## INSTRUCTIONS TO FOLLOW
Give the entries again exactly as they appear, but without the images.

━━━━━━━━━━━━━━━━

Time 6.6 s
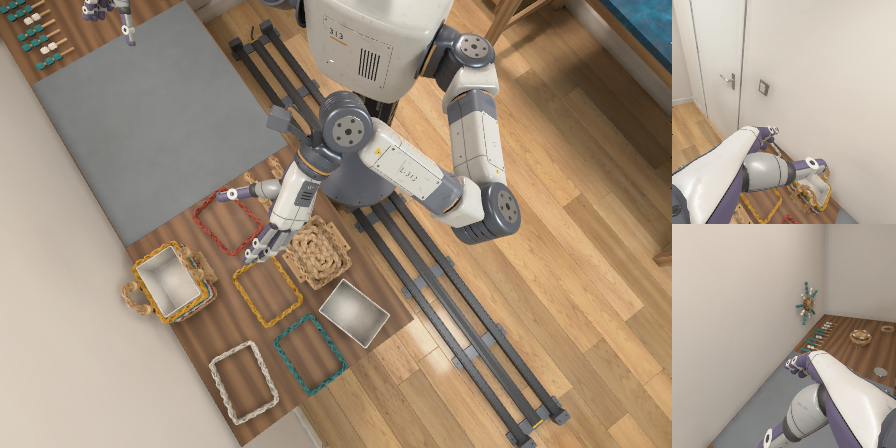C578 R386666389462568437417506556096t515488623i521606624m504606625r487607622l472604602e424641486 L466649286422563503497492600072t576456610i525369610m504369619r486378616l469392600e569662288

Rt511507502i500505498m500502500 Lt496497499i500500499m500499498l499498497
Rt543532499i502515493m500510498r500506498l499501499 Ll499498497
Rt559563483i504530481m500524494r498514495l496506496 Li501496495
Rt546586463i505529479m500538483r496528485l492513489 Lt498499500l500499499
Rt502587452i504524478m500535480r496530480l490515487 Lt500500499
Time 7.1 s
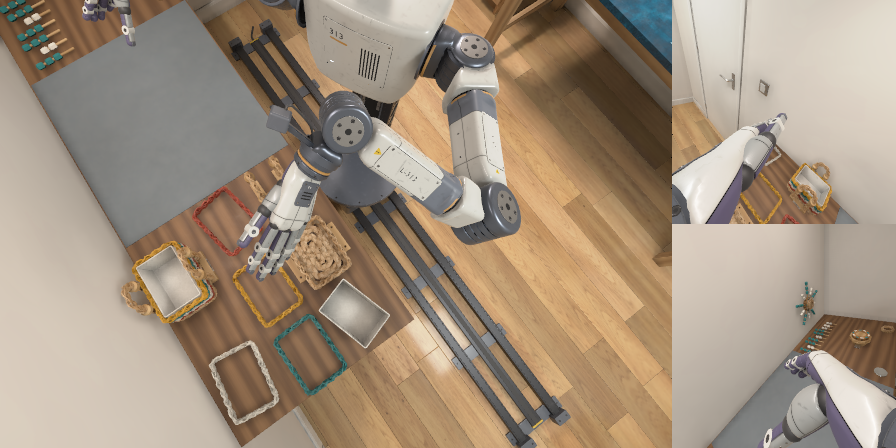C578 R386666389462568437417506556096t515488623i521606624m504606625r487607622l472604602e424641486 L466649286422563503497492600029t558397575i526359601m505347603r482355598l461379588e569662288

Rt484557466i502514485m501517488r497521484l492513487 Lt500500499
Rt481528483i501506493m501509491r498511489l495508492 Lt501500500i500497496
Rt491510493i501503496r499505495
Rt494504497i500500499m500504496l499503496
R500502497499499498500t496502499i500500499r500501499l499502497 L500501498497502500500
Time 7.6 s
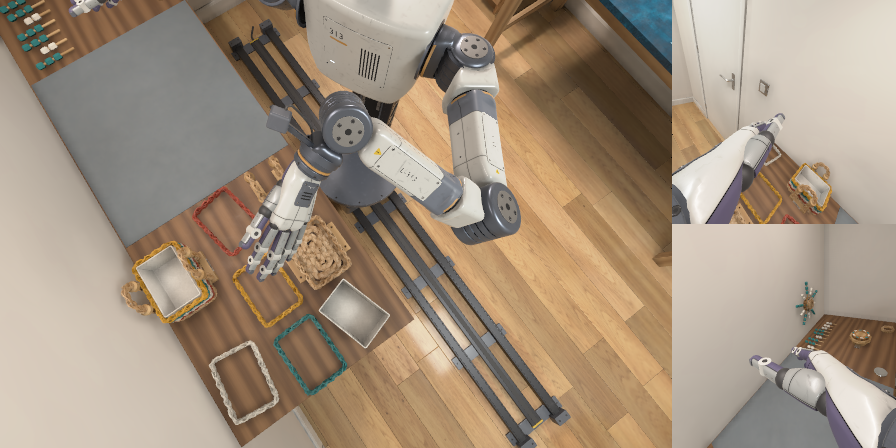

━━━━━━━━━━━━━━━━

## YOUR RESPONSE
Time 6.6 s
C578 R386666389462568437417506556096t515488623i521606624m504606625r487607622l472604602e424641486 L466649286422563503497492600072t576456610i525369610m504369619r486378616l469392600e569662288

Rt511507502i500505498m500502500 Lt496497499i500500499m500499498l499498497
Rt543532499i502515493m500510498r500506498l499501499 Ll499498497
Rt559563483i504530481m500524494r498514495l496506496 Li501496495
Rt546586463i505529479m500538483r496528485l492513489 Lt498499500l500499499
Rt502587452i504524478m500535480r496530480l490515487 Lt500500499
Time 7.1 s
C578 R386666389462568437417506556096t515488623i521606624m504606625r487607622l472604602e424641486 L466649286422563503497492600029t558397575i526359601m505347603r482355598l461379588e569662288

Rt484557466i502514485m501517488r497521484l492513487 Lt500500499
Rt481528483i501506493m501509491r498511489l495508492 Lt501500500i500497496
Rt491510493i501503496r499505495
Rt494504497i500500499m500504496l499503496
R500502497499499498500t496502499i500500499r500501499l499502497 L500501498497502500500
Time 7.6 s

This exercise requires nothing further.